The molten aluminum is siphoned from the cells into large crucibles. From there the aluminum is poured directly into molds to produce foundry ingot. It then can be transferred to furnaces for further refining or for alloying.

Billet development

Liquid steel is poured into the ladle and the ladle is then taken to Continuous Casting Machine. Continuous casting is the process whereby molten metal is solidified into a "semi-finished" billet, bloom, or slab. Billets are processed by hot rolling them through plain or grooved cylindrical rotating rolls to produce plates, sheets, rods, structural sections, and tubes etc. Billets are then packaged and ready for distribution.

Extrusion process

Step 1. Billet Pre-heating

Billets are first cut to the desired length based on the product specifications. Then billets are moved to a tunnel heater and must be heated to approximately 800-925° F. The exact temperature is based on what the make-up of the aluminum is.

Step 2. Extrusion

After a billet reaches the desired temperature, it is transferred to the loader where a thin film of smut or lubricant is added to the billet and to the ram, to prevent sticking together. Then the billet is transferred to the cradle.

A set of dies that match the customer’s specifications are placed in line.
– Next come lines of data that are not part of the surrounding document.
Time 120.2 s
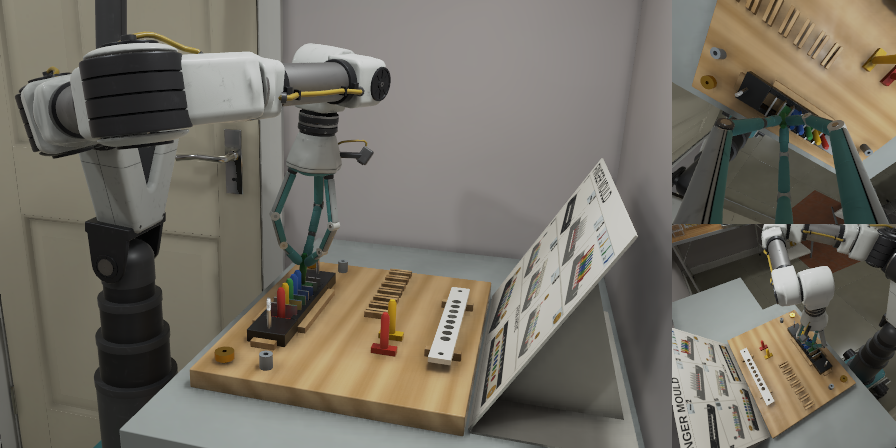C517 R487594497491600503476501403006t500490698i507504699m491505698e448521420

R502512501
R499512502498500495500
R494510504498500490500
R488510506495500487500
The ram then applies pressure to the dummy block which, in turn, pushes the billet until it is inside the container. Under pressure the billet is crushed against the die, becoming shorter and wider until it has full contact with the container walls. The billet is forced through these dies using a ram and anywhere from 1600 to 6000 tons of pressure. While the aluminum is pushed through the die, liquid nitrogen flows around some sections of the die to cool it. This increases the life of the die and creates an inert atmosphere which keeps oxides from forming on the shape being extruded.
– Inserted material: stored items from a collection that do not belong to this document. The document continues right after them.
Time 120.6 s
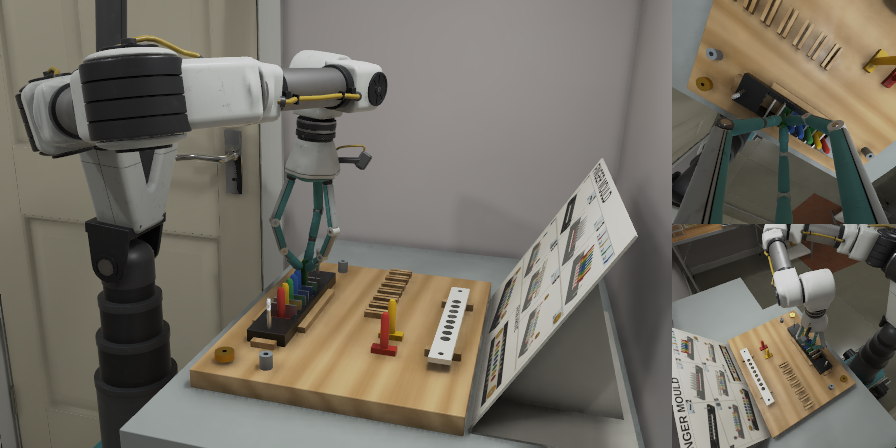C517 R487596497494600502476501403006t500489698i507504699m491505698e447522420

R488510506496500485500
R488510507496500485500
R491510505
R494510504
As an extrusion exits the press, the temperature is taken with a True Temperature Technology (3T) instrument mounted on the press platen. The main purpose of knowing the temperature is to maintain maximum press speeds. The target exit temperature for an extrusion is dependent upon the alloy.

Step 3. Cooling

Not all of the billet can be used. The remainder (butt) contains oxides from the billet skin. The butt is sheared off and discarded while another billet is loaded and welded to a previously loaded billet and the extrusion process continues.

Step 4. Stretching and Cutting

After the aluminum has cooled and moved along the cooling table, it is then moved to the stretcher. Stretching straightens the extrusions, increases hardness and improves the aluminum strength.

After extrusions have been stretched they are transferred to a saw table and cut to specific lengths.

Step 5: Aging

The extrusions are loaded on a transportation device and moved into age ovens. Heat-treating hardens the metal by speeding the aging process in a controlled temperature environment for a set amount of time.